FWIW, I found Pre-Seed a really good lubricant (especially when TTC) - comes in very slim applicators which helped. Also, handily, I find the pain lessens around the time of ovulation, probably due to hormones - somebody recommended agnus castus and B-complex vits for this reason and they seemed to help too, though it may be in my mind!
As for the birth - many of the exams were fine, especially when the MWs/docs took their time. I had 4 membrane sweeps - not comfortable but not as painful as I'd expected and the MW knew about vulvodynia. The problem came at the end - due to other issues, I was 17 days overdue, DD was only 2/5 engaged, the amniotic fluid had been entirely reabsorbed and the placenta was degrading. I'd been having contractions for days, been in hospital attached to the monitor for >24hrs and was still <1cm dilated. I then had a doctor who did not listen to me at all, didn't allow me to prop up my hips and was determined to find the cervix (nowhere to be found - too high, too far back...) and yes, I was screaming in pain. Unfortunately she was pretty dismissive of this, didn't seem to understand vulvodynia at all, or even recognise it as a condition. She kept saying that she wanted to rupture the membranes - despite the fact that the scan had shown there was no fluid anyway, so not quite sure how she was expecting to rupture them, with no pressure from inside!

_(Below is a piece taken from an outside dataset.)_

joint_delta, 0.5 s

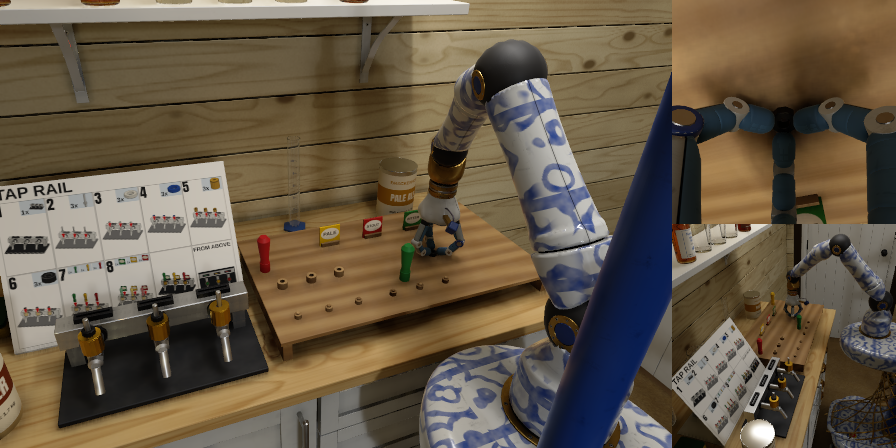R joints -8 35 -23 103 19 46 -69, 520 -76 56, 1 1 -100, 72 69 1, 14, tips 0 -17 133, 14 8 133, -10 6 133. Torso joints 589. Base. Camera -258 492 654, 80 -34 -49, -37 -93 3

I ended up with an EMCS for fetal distress. Honestly, though, the last 2/3 hours (when this particular doctor came on shift) were the only ones of the whole pregnancy/labour when vulvodynia became an issue, and that was simply because of this individual's attitude.
I have just had my booking appt for the current pregnancy and the MW picked up on vulvodynia instantly and said that if I wasn't being referred to an ob for all the other issues with the last pregnancy, I'd be referred for that alone and would be able to discuss the option of ELCS on that ground. Not sure I'd bother if that was the only reason, I always figured that the pain of labour/delivery was going to be so great anyway I'd barely notice the vulvodynia, but it's good to know that the hospital takes it seriously!
good luck, anyway.
I thought when I was writing that if your problems were not related to LS then my comments might not be that relevant! I just hate to see other women suffer for years like I have. I too went through a period of about ten years where I simply put up with it. Before I was diagnosed with LS I would have said I had some sort of vulvovestibulitis of unknown origin and had no idea about the condition of my skin other than the constant fissuring. It took seeing a number of GPs and sexual health specialists before I saw someone who really knew her stuff who spotted all the other anatomical changes that go along with LS. So I guess what I'm saying is please do try again to find someone who might be able to help. There's a list on the BSSVD site of all their members who hold vulval clinics across the country. And I would definitely tell your midwives - I found that even if people doing vaginal examinations don't know what vulvodynia is, once you explain that you need a very gentle touch, they oblige. (Appalled to hear about wingdingdong's experience - that's terrible.)
And can I just add that I'm in awe of everyone who's having a VB. Even if it wasn't going to affect my skin, I would definitely be demanding to be numb from the waist down, given how I feel during sex/scans/smears when my symptoms are not under control!